Which leaves us with the question of whether the coach conjectured by Shula could ever exist. Such a coach would need to be completely unconcerned with the media and owner backlash that would follow a loss caused by a no-punt policy. Such a coach would need to be fearless, and financially independent. Will there ever be such a coach? Tuesday Morning Quarterback wonders. But next time it's fourth-and-3 and you hear the announcers say "now they have to punt," just remember: No, they don't have to punt.

In other football news, all hail the United States Saints! That's what TMQ called the team last season during its wanderings, and surely they were the United States Saints last night upon their triumphal return to New Orleans. The emotion of the event was powerful, but the Saints played so well it forced one to wonder: Maybe this is actually a top team.
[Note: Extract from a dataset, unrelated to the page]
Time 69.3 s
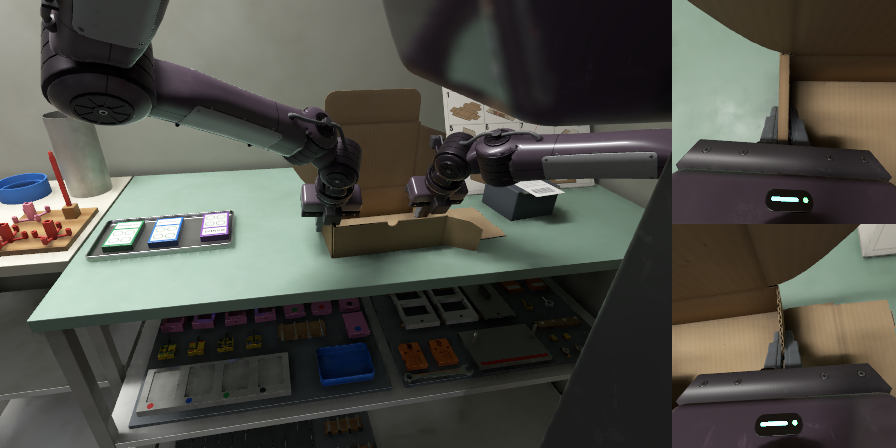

How fitting if the football gods repaid the Saints' horrible 2005 with a wonderful 2006. Between Drew Brees and Reggie Bush looking so, so good while Daunte Culpepper and Mario Williams look so, so bad, there must be serious buyer's remorse today in Miami and Houston. The Saints' early blocked-punt touchdown was not only a sweet play but conformed with TMQ's immutable law of punt defense: Send Eight to Make a Punt Go Backward. As this column has pointed out before, NFL coaches rarely send more than five rushers after the punter. It's blame-shifting: if the coach calls an all-out rush and the kicker is roughed then a coaching decision is blamed, whereas if there's a light rush, a return and the offense fails to move the ball, then the players are blamed. On the first Atlanta punt, New Orleans overloaded the line with eight men in tight, and all eight came: Thunk! For the rest of the contest, New Orleans rushed only five. NFL special teams coaches, take heed.
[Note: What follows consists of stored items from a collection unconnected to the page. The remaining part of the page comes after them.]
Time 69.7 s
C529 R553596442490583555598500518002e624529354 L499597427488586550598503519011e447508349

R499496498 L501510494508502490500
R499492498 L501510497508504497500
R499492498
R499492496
In other news, they were booing in Foxborough as the Patriots left the field at halftime. Sure, New England has won three of the last five Super Bowls. But what have you done for us lately! Meanwhile, Ben Roethlisberger has lost two consecutive games and threw three awful interceptions on Sunday. Now he's only 28-6 as an NFL starter. He's really tailing off! How soon till Steelers fans start booing Roethlisberger?

Stat of the Week No. 1: Baltimore and San Diego have outscored their opponents by a combined 110 points.

Stat of the Week No. 2: At 1:59 p.m. ET on Sunday, almost an hour into their third game of the season, the Buccaneers scored their first touchdown of the 2006 season.

Stat of the Week No. 3: Because the Raiders had a bye, it will be October before Oakland scores its first touchdown of the 2006 season.

Stat of the Week No. 4: Seattle is on a 23-4 streak at home.

Stat of the Week No. 5: At 11:22 p.m. ET on Sunday, the Broncos allowed their first touchdown of the 2006 season. Considering an overtime, the Denver defense played 12 consecutive quarters without allowing a touchdown.

Stats of the Week No. 6: At 8:53 p.m. ET on Monday, the Falcons allowed their first touchdown of the 2006 season.

Stats of the Week No. 7: At the end of the first quarter in Seattle, Eli Manning had two interceptions and minus-12 yards passing.

Stats of the Week No. 8 : The Giants have not won in Seattle in 25 years.

Stats of the Week No. 9 : Stretching back to Jan. 1, when the Buccaneers won the NFC South, Tampa has lost four straight.

Stats of the Week No. 10 : The Saints are 3-0 for the first time since 1842.